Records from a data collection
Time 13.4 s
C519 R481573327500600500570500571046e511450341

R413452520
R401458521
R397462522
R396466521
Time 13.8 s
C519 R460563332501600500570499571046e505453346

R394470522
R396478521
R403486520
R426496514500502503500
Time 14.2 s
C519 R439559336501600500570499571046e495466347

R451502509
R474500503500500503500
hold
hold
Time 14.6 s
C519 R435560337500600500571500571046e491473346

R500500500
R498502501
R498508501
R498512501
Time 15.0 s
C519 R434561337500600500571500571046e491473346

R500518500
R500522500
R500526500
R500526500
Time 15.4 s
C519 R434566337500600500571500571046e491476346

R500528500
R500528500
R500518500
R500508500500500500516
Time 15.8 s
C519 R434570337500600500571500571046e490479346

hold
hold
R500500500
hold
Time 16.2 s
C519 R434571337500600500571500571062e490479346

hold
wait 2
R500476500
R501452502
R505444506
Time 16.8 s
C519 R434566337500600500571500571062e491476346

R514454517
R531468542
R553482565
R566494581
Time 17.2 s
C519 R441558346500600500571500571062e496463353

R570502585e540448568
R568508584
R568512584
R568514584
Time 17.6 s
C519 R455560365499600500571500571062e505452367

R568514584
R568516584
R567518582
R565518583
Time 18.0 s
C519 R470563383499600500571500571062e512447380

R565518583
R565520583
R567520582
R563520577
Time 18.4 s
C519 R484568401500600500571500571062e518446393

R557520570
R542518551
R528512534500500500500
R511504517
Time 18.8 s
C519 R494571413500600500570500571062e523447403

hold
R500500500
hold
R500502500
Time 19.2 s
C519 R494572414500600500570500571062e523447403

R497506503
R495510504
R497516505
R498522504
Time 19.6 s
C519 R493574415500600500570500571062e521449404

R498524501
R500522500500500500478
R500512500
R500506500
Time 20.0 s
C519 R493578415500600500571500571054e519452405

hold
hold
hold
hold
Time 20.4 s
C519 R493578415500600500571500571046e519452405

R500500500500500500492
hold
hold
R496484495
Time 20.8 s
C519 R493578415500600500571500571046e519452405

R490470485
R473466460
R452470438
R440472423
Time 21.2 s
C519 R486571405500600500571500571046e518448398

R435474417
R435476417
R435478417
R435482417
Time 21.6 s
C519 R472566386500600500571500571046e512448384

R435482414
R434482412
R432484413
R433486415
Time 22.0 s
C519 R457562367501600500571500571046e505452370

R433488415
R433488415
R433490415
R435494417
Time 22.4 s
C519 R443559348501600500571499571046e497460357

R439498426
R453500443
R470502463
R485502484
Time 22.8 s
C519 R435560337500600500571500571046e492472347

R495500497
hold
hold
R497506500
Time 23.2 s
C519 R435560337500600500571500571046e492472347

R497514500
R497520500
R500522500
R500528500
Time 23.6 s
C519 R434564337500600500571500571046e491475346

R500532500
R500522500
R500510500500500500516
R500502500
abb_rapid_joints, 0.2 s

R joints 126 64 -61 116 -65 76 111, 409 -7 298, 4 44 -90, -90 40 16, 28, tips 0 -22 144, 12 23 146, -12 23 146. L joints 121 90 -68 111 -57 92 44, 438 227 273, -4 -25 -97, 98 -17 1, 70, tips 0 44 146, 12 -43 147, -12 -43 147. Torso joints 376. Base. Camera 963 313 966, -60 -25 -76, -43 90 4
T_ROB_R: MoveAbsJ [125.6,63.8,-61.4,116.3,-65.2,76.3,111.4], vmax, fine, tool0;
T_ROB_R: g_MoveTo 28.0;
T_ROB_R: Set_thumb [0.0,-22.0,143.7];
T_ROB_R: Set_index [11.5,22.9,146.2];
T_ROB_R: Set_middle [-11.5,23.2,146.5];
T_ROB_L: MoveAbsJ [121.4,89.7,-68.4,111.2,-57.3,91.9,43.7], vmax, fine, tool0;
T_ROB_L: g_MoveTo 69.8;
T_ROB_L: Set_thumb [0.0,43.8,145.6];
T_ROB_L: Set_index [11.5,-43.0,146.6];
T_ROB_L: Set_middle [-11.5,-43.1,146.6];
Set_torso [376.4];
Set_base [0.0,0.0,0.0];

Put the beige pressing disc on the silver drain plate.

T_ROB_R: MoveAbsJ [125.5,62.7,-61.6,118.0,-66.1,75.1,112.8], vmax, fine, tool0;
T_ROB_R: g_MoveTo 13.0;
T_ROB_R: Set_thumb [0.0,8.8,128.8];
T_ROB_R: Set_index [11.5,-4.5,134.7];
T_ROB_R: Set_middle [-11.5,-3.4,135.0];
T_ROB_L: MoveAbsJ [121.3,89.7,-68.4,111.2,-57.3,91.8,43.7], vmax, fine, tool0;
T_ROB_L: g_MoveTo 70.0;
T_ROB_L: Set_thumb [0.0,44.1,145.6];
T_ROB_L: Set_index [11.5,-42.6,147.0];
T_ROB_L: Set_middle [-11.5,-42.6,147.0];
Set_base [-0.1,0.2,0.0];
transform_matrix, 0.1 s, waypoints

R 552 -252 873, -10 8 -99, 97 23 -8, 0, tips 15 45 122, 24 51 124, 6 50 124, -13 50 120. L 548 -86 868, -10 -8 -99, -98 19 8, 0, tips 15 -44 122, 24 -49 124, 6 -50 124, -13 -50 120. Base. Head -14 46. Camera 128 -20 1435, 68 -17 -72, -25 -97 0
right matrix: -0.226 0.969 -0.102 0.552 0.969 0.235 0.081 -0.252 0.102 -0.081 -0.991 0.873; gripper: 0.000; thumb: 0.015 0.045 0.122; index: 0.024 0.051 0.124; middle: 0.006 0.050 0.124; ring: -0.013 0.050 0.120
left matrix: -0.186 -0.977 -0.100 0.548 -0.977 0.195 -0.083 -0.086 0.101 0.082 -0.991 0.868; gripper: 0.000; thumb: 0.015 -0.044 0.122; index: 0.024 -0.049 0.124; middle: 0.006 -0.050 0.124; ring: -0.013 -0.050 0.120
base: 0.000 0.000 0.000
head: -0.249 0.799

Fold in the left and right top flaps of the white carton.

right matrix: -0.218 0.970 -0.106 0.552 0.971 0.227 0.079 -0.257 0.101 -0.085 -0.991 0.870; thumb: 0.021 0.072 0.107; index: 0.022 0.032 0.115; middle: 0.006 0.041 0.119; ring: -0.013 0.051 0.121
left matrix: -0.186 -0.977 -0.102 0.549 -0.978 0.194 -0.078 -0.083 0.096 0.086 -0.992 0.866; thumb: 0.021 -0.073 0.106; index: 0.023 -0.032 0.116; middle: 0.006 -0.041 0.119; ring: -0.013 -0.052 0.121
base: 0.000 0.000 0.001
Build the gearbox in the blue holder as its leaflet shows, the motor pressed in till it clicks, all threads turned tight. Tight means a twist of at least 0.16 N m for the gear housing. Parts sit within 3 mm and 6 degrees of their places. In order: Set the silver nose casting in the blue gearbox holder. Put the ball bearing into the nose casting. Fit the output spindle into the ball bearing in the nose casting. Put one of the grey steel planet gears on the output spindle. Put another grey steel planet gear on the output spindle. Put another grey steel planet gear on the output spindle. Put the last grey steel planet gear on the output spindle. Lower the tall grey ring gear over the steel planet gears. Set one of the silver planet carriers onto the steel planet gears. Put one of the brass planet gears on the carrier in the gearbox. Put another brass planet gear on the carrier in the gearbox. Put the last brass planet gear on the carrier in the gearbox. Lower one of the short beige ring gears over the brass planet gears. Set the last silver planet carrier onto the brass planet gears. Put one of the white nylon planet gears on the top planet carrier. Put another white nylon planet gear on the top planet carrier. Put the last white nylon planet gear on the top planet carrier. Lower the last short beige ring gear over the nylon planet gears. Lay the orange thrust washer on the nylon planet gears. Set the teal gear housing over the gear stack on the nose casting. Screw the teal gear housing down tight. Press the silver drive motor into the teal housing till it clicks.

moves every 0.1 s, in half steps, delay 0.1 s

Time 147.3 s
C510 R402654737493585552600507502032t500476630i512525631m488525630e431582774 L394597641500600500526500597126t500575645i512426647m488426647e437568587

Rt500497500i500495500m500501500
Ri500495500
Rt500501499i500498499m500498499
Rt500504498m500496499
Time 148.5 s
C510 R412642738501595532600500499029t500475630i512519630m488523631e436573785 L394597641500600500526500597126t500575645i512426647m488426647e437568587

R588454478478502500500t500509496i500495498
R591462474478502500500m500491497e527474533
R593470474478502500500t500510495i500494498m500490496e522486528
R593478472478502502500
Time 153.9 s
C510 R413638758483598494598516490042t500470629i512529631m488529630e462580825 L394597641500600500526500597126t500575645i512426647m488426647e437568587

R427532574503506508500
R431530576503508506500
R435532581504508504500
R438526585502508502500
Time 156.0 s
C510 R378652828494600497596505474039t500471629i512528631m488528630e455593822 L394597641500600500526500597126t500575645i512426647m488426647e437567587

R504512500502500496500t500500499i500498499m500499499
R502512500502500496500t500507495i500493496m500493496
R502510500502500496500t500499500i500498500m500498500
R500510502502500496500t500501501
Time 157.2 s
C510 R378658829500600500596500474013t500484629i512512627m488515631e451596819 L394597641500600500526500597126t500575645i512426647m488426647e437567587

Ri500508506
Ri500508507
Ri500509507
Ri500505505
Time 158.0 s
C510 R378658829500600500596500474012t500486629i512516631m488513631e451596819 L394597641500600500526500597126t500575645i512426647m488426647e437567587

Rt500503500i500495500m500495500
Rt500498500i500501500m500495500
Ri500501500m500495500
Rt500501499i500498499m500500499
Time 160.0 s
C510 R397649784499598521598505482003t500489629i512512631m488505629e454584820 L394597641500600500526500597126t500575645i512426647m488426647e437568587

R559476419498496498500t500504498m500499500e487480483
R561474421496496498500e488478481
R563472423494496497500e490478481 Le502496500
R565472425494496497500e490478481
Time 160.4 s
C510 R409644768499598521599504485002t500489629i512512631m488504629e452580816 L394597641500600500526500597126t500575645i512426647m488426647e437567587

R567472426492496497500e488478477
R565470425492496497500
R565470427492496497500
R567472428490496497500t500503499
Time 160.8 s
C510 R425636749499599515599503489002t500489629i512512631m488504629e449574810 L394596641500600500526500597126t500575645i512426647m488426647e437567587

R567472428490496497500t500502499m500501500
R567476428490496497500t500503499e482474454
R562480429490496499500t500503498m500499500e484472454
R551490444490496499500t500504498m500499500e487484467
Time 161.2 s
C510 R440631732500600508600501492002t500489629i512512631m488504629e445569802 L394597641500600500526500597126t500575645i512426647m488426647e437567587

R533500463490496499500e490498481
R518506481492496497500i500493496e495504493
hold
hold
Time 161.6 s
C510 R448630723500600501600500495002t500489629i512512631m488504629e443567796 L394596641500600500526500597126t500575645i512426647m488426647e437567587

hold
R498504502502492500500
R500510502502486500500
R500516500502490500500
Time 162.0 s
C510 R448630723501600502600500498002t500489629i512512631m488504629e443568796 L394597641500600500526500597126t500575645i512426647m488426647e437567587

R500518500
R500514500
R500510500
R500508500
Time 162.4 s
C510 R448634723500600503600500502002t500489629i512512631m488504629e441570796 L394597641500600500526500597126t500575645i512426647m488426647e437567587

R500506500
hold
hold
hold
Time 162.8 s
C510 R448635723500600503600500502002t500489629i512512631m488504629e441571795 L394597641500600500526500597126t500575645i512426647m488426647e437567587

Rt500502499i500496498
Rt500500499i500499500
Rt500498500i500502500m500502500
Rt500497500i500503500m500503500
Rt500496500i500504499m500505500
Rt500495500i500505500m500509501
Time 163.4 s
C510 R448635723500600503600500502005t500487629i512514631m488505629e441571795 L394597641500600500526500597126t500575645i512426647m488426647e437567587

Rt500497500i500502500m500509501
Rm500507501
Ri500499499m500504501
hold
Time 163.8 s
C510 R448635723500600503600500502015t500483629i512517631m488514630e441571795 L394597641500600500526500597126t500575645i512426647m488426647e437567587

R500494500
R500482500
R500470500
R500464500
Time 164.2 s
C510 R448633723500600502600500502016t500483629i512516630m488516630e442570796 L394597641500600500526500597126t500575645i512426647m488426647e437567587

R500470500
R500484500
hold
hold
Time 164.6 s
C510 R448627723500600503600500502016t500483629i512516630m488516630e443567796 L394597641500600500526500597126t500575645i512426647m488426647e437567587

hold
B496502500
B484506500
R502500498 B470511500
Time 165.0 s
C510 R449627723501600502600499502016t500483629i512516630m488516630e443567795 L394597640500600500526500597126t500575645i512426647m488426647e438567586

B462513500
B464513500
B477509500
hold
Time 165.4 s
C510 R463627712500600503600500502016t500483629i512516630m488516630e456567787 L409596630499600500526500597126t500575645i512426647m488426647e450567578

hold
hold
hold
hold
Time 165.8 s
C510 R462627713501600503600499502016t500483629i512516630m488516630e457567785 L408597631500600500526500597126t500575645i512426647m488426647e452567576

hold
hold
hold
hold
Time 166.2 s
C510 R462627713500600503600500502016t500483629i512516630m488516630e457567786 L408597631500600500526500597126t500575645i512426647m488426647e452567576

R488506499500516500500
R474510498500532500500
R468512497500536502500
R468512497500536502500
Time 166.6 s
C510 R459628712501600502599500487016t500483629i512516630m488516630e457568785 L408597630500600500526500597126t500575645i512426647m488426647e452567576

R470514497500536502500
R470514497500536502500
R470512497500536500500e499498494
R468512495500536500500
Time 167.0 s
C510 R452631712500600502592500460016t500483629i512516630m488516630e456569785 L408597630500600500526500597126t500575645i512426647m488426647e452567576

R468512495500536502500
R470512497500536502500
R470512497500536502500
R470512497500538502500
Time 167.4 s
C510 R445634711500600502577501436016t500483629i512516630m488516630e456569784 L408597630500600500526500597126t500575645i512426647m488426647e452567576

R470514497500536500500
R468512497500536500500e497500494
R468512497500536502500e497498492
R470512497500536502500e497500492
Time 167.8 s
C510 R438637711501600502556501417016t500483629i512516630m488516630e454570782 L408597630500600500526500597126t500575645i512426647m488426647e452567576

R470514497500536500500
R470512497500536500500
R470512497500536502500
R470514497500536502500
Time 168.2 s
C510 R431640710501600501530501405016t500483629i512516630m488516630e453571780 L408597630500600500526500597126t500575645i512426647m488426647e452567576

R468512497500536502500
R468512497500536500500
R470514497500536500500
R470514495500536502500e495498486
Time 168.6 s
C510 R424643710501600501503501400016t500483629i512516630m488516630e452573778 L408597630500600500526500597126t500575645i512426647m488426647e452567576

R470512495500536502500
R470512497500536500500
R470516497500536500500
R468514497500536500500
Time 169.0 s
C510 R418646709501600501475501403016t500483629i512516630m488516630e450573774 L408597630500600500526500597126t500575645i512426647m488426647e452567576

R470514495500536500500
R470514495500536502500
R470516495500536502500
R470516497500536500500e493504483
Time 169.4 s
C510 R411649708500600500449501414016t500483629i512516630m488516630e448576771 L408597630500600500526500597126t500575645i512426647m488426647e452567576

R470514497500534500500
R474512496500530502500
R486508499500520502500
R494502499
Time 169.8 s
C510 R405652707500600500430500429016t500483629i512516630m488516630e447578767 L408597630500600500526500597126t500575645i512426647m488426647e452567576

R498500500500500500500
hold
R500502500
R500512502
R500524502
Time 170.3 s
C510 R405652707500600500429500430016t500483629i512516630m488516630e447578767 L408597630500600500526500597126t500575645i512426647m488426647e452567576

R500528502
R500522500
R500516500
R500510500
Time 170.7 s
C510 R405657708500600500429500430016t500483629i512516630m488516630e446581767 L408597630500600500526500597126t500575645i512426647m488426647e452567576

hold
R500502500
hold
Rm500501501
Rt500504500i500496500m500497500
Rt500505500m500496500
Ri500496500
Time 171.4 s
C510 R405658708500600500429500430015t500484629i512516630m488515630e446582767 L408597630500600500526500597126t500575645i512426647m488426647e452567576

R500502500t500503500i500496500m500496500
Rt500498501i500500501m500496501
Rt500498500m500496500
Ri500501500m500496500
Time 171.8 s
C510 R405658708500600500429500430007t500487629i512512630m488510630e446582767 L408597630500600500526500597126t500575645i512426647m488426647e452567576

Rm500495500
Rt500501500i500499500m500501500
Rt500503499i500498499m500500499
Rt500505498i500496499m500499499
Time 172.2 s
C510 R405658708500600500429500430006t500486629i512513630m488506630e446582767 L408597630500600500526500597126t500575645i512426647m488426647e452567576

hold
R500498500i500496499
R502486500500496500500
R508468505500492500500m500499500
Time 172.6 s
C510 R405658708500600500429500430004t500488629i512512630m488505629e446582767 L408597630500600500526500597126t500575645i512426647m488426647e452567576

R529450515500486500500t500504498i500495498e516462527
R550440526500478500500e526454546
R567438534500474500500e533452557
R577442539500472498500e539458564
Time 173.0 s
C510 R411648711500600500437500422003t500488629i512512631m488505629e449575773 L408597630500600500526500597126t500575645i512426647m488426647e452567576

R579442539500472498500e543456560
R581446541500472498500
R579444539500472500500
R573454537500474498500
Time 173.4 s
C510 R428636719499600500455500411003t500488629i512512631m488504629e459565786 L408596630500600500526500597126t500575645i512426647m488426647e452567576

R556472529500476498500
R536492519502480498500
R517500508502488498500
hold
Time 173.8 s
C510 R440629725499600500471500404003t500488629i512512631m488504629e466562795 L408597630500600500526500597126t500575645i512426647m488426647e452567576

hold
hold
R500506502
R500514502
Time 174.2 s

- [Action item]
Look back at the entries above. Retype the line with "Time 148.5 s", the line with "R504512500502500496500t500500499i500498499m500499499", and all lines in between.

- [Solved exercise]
Time 148.5 s
C510 R412642738501595532600500499029t500475630i512519630m488523631e436573785 L394597641500600500526500597126t500575645i512426647m488426647e437568587

R588454478478502500500t500509496i500495498
R591462474478502500500m500491497e527474533
R593470474478502500500t500510495i500494498m500490496e522486528
R593478472478502502500
Time 153.9 s
C510 R413638758483598494598516490042t500470629i512529631m488529630e462580825 L394597641500600500526500597126t500575645i512426647m488426647e437568587

R427532574503506508500
R431530576503508506500
R435532581504508504500
R438526585502508502500
Time 156.0 s
C510 R378652828494600497596505474039t500471629i512528631m488528630e455593822 L394597641500600500526500597126t500575645i512426647m488426647e437567587

R504512500502500496500t500500499i500498499m500499499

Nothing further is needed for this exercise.